World’s Most Efficient Swimmer: Jellyfish Create a “Virtual Wall” to Enhance Performance

Jellyfish Swimming

Image captured in glass filming vessel. Credit: University of South Florida

New research led by the University of South Florida has uncovered one of the reasons jellyfish have come to be known as the “world’s most efficient swimmer.” Brad Gemmell, associate professor of integrative biology, found jellyfish produce two vortex rings, which are donut-shaped bodies of fluid underneath their translucent bodies, that spin in opposite directions. They appear as jellyfish squeeze and reopen throughout each swim cycle, providing a “ground effect” force as if they were to be pushing off the seafloor.

The “ground effect” is most widely understood on airport runways.
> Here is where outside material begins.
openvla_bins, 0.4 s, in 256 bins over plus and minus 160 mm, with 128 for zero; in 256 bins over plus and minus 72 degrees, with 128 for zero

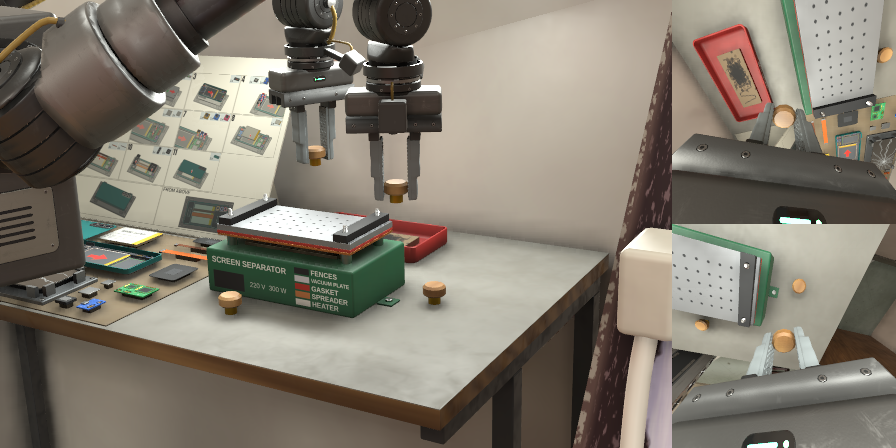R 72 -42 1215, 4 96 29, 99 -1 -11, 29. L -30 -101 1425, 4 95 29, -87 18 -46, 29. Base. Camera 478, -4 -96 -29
During take-off, air squeezes between the airplane and ground, which builds pressure and a force that boosts performance. Gemmell’s experiments have shown that jellyfish can use their two vortex rings in place of the ground. The vortex rings resist each other, creating a “virtual wall” that provides a similar boost in performance compared to animals that swim near the bottom. Never before has it been proven that an animal can create this phenomenon away from a solid boundary.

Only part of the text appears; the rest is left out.